Aber das scheint Brunner nicht zu wissen. Während seines Besuches mit Ministerin von der Leyen dürfte er das Bundeswehrcamp kaum verlassen haben, und wenn, dann zu schnellen, gut abgesicherten Büros von Offiziellen, wo er auch kaum etwas als die offizielle und „optimistische“ Version der Lage der Dinge dargelegt bekommen haben dürfte. Kritische Nachfrage – offenbar Fehlanzeige.

Das belegt auch seine Erwiderung auf die RadioEins-Frage: „Haben sie sich sicher gefühlt in Afghanistan?“ Ja, denn er war „gut bewacht von unseren SoldatInnen und PolizistInnen“, etwas worauf sich der afghanische Durchschnittsbürger kaum verlassen kann. Abgesehen davon, dass die deutschen SoldatInnen und PolizistInnen ja nur höchst indirekt, wenn überhaupt, durch Ausbildung für Sicherheit sorgen; direkt schützen tun sie schon lange niemanden mehr, außer eben offizielle Besucher vom Schlage Brunners. Der nun – nach seinen x-ten Besuch in Afghanistan weiterhin den Experten spielt.

Hier sein gesamte RadioEins-Interview zum Nachhören (noch bis zum 4.4.18)

Anschläge (am Kabuler Flughafen am 3.7.2014. Foto: ToloNews)…

… und Rosen, alles gleichzeitig.

 

Hier ein weiterer Bericht, der ihm im Jahr 2014 zitiert, etwa dass in Kundus die Sicherheitslage so stabil sei,

„… dass zivilgesellschaftliches Leben auch dort ermöglicht wurde“, sagt SPD-Politiker Brunner.
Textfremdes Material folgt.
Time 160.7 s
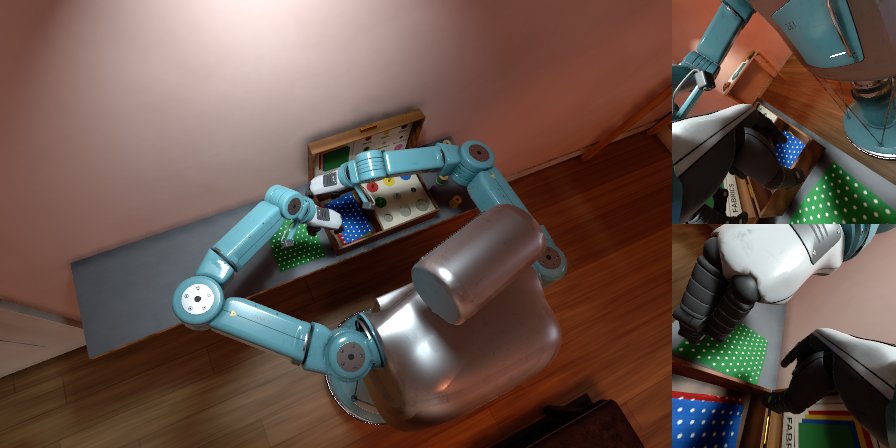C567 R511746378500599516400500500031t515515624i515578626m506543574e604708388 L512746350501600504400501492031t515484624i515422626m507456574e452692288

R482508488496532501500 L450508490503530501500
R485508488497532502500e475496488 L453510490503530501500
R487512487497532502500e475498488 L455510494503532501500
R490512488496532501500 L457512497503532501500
Er und seine Abgeordneten-Kollegen haben Schulen und andere Ausbildungseinrichtungen und Gerichte besichtigt. Die Situation war sehr bizarr, erzählt Brunner. Die Delegation wurde in gepanzerten Fahrzeugen transportiert und mit Panzerweste und Stahlhelm ausgestattet – „und am Straßenrand spielten die Kinder“.

Aber nicht weil es dort so sicher ist, sondern weil sie sich eben keine ähnlichen Sicherheitsmaßnahmen leisten können wie besuchende Parlamentarier. Gut, Brunner konnte natürlich nicht voraussehen, dass ein knappes Jahr später die Taleban die Stadt erobern würden.
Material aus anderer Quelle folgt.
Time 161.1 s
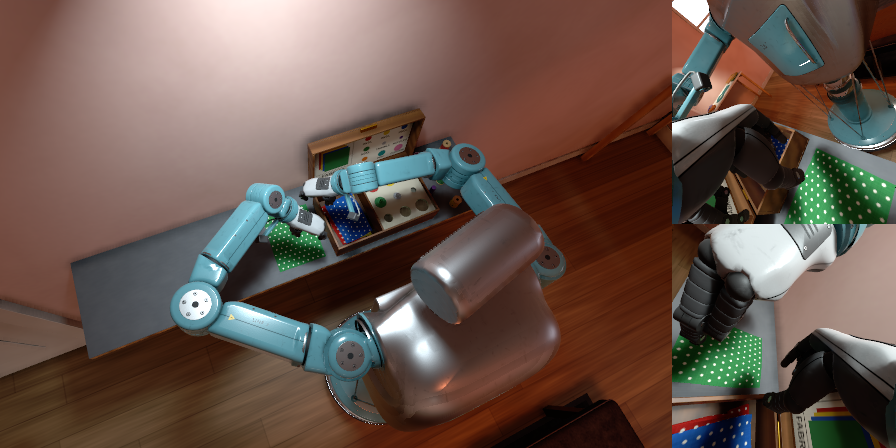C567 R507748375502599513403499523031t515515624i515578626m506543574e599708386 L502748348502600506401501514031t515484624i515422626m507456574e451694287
Es wird wirklich Zeit, dass die Parteien im Bundestag wieder wirkliche Afghanistan-Expertise entwickeln, denn erstens ist der Krieg und der deutsche Einsatz dort noch lange nicht vorüber und zweitens steht eine nüchterne Zwischenbilanz immer noch aus.

Kabuler Rose im Regen – die aber trotz (und nicht anstatt) des Krieges blüht. Foto: ThRu.